A manager who worked for the Co-op was sacked after exposing the illegal sale of prescription drugs in scenes reminiscent of the escapades of Arthur Daley and Del Boy Trotter,’ referring to characters in Minder and Only Fools And Horses a Tribunal in Stoke-on-Trent has said.
The Co-op sold many thousands of pounds worth of medicines at a ‘car boot sale’ in scenes reminiscent of ‘Del Boy Trotter’, an employment tribunal has heard.
The Co-op held the sale in a car park at its distribution centre in Stoke-on-Trent after telling its 750 pharmacy branches to return goods totalling £1.7 million that were unsold or close to expiry date.
Prescription-only drugs turned up later on a stall in a street market.
The events were exposed at an employment tribunal into the sacking of a manager, Stuart Baddeley, who alerted his bosses after he went to the sale in July 2010, and removed prescription-only drugs because he feared it would be illegal to sell them.
He was then sacked after medicines were found months later in a market in Winsford, Cheshire, who claimed he sold them to a trader and he was arrested on suspicion of the theft.

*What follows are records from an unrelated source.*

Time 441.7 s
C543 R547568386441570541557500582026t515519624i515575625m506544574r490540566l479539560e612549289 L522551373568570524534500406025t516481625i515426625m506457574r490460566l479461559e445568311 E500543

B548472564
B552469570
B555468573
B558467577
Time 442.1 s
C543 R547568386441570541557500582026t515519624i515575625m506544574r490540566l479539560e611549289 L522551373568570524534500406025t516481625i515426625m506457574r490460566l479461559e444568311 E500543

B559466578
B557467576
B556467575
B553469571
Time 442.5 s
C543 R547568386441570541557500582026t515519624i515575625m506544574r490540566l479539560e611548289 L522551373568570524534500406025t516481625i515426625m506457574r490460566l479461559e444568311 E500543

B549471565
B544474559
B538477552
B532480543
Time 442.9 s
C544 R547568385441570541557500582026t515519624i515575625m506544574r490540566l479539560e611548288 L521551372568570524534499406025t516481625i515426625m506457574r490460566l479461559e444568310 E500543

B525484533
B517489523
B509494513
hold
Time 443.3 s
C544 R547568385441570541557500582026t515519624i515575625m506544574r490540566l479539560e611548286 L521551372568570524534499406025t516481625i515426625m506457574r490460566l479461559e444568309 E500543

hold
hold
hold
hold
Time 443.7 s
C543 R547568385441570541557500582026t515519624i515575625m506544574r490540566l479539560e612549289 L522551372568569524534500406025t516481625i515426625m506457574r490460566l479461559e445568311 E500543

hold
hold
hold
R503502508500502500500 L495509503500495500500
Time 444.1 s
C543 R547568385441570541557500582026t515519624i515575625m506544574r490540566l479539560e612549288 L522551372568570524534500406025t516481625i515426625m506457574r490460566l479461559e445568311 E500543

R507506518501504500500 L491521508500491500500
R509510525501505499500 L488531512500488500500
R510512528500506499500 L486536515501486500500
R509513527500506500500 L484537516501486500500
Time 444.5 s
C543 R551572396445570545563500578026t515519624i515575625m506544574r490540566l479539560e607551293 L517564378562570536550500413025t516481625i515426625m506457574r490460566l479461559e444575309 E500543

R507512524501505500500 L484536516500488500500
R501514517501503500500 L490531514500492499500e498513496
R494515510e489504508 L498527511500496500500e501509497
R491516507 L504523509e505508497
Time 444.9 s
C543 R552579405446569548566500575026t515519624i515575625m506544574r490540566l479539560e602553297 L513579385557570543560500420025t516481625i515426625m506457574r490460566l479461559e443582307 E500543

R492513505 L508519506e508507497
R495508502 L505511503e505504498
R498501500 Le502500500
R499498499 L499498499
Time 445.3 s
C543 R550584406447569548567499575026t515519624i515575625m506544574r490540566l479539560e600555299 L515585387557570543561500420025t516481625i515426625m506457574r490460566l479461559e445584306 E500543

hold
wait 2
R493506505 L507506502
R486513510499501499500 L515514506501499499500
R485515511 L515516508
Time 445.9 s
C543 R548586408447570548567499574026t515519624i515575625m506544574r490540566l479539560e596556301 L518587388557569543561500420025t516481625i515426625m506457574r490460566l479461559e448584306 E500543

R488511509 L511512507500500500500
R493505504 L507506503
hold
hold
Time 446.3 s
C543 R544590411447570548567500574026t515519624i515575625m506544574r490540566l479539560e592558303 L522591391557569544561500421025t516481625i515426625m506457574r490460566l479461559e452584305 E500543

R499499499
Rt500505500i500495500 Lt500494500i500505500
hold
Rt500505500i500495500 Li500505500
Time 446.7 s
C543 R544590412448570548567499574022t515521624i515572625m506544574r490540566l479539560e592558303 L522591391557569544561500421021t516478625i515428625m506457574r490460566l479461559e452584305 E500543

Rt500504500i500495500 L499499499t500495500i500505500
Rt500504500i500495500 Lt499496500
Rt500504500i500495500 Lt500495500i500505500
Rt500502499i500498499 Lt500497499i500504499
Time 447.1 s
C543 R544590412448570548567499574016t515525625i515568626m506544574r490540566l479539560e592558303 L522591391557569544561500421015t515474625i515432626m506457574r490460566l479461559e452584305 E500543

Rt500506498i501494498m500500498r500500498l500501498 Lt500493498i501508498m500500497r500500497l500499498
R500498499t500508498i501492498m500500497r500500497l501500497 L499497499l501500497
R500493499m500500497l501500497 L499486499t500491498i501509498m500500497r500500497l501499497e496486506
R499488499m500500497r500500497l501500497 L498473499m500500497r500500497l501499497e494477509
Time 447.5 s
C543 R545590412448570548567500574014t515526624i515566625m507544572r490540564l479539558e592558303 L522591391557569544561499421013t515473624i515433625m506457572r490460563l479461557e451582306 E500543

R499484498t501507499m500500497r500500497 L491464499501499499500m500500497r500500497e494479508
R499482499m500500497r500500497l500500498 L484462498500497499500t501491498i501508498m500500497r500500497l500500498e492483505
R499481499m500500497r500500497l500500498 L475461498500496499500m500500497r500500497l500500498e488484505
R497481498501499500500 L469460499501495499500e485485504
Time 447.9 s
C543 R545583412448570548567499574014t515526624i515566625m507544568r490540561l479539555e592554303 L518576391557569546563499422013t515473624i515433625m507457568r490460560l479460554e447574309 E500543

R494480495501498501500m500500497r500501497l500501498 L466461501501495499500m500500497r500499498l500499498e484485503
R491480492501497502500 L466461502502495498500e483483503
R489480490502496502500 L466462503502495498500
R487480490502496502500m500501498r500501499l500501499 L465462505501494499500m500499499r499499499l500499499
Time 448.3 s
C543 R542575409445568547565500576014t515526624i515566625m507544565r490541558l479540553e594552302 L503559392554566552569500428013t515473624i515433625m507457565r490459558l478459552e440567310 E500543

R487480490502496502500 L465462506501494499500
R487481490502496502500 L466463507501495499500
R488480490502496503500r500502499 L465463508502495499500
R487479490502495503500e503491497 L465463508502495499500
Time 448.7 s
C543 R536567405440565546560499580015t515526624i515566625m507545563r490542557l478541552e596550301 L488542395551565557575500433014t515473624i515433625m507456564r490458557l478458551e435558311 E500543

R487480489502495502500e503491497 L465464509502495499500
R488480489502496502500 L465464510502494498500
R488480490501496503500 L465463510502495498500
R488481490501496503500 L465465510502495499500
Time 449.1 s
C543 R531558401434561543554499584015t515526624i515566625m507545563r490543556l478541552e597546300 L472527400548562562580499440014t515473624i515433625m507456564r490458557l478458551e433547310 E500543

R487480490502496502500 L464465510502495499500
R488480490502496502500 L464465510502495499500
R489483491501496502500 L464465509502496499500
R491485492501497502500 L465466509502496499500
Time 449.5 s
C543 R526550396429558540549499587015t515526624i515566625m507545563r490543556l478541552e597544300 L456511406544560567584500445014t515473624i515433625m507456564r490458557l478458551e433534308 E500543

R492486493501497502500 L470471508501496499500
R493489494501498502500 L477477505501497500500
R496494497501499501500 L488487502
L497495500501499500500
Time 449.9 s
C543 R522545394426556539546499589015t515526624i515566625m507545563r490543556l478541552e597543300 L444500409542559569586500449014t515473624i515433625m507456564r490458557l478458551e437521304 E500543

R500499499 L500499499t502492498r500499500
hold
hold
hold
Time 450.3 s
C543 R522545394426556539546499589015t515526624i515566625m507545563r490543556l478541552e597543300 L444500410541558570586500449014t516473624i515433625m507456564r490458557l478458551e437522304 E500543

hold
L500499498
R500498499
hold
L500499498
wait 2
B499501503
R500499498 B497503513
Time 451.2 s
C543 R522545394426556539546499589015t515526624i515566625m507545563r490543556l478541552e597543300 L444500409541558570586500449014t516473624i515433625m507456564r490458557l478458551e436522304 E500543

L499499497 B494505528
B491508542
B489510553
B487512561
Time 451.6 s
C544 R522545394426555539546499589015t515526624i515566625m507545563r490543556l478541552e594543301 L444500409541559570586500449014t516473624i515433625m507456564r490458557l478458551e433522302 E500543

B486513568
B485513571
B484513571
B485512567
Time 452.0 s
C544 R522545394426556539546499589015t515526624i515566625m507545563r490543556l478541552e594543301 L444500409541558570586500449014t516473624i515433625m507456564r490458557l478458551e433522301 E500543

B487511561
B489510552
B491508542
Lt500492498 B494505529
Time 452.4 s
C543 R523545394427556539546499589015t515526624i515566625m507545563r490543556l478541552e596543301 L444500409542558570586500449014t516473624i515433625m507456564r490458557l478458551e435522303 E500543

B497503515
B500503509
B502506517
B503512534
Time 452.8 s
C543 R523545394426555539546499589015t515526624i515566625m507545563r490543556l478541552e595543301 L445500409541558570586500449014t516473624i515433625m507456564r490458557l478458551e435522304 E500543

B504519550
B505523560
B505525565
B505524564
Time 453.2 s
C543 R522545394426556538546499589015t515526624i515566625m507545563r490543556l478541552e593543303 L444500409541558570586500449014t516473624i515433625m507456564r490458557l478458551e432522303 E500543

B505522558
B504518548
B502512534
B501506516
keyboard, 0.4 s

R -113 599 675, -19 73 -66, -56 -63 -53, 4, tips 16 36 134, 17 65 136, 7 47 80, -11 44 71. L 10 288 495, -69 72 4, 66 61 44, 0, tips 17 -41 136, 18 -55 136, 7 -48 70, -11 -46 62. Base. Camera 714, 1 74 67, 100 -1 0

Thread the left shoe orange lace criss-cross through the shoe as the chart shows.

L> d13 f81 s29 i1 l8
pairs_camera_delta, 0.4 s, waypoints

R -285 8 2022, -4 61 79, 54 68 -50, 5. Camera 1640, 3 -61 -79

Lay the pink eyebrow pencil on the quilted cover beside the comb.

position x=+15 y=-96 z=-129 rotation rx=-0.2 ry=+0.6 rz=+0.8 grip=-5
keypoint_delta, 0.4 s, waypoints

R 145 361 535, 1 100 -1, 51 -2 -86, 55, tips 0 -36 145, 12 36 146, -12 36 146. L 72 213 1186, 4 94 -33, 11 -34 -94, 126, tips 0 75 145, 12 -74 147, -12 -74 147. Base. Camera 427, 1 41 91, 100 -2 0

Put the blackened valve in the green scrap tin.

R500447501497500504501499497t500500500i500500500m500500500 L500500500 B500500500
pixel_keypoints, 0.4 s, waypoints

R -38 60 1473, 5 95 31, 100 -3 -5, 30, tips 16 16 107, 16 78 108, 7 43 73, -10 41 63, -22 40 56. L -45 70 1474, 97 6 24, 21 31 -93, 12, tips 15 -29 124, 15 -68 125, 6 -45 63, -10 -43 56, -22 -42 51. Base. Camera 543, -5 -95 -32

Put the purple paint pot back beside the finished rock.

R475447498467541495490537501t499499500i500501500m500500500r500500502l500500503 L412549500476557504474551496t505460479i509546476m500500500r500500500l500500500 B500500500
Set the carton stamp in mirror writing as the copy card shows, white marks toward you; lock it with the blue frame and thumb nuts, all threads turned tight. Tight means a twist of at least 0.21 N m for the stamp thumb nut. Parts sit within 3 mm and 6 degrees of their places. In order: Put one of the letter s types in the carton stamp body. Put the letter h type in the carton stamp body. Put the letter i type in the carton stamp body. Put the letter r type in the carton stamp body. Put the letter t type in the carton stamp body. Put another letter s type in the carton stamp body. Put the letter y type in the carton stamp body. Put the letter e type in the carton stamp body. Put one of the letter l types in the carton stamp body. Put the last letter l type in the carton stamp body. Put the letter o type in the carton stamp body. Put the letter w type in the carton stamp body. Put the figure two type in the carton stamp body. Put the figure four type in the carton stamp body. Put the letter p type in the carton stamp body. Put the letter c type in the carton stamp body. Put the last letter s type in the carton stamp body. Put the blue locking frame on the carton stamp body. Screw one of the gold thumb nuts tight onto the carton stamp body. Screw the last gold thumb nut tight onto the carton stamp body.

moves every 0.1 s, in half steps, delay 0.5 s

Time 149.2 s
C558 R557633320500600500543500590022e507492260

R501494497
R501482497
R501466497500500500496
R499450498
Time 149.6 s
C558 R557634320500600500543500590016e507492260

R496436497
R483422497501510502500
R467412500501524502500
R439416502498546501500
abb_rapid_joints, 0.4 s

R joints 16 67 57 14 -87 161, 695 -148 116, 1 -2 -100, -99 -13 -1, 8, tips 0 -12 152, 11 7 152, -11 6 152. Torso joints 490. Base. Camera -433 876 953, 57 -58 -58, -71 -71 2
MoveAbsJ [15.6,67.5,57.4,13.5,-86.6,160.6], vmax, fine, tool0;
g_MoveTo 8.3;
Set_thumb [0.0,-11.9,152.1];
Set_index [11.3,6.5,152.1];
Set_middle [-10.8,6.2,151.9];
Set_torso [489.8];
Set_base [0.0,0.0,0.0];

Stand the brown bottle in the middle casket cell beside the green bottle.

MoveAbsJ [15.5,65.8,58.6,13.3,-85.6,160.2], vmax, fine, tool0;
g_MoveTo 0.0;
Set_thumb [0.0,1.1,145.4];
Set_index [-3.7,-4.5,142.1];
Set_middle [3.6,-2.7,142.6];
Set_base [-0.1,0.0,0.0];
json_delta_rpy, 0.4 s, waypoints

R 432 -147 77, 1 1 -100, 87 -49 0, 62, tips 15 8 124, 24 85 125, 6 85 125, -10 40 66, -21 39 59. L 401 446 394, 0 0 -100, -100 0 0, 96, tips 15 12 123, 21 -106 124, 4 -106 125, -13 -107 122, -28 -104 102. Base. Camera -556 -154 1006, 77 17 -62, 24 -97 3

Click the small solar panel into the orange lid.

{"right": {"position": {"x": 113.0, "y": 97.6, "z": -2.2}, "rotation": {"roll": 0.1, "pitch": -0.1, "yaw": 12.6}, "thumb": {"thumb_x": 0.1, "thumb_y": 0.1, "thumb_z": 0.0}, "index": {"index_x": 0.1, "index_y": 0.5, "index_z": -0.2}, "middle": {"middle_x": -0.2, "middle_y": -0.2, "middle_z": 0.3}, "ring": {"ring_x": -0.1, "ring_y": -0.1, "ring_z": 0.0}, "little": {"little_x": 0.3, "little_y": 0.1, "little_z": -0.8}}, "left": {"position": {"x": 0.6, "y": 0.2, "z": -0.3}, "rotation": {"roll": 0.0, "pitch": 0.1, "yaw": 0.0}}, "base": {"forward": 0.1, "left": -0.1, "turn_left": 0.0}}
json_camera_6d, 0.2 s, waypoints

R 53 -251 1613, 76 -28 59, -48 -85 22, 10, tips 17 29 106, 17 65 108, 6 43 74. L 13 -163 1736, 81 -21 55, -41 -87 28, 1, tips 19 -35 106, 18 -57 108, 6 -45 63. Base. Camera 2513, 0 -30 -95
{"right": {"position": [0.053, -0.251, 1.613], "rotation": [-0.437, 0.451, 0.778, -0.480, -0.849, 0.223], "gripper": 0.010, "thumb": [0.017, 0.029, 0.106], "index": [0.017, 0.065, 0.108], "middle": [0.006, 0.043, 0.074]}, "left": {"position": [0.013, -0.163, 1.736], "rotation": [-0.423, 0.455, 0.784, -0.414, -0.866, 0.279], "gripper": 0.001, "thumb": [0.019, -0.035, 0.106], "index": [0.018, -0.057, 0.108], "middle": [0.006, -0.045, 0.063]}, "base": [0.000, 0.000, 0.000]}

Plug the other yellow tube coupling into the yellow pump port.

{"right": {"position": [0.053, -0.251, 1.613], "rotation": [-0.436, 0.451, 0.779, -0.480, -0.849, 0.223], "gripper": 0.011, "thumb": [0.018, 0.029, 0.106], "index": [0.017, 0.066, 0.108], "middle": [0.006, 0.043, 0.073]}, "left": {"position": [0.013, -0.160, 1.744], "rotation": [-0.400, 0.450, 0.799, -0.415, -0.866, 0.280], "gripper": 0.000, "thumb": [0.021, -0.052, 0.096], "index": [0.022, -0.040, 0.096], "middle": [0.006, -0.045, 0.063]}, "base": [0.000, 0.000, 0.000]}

The tribunal in Stoke-on-Trent ruled there was no evidence against him after police cleared him of any wrongdoing.
The tribunal found he had been ‘stitched up’ by Co-op bosses angered that he had raised a series of concerns, including that the car park sale was illegal.
It ruled that Mr Baddeley, 59, should have been protected by ‘whistleblower’ laws after he raised previous concerns about the Co-op’s operations in China. He now stands to win six-figure damages.
Under the Medicines Act 1968, over-the-counter and prescription-only medicines cannot be sold at unrestricted open-air markets. Those convicted face up to two years in prison or unlimited fines.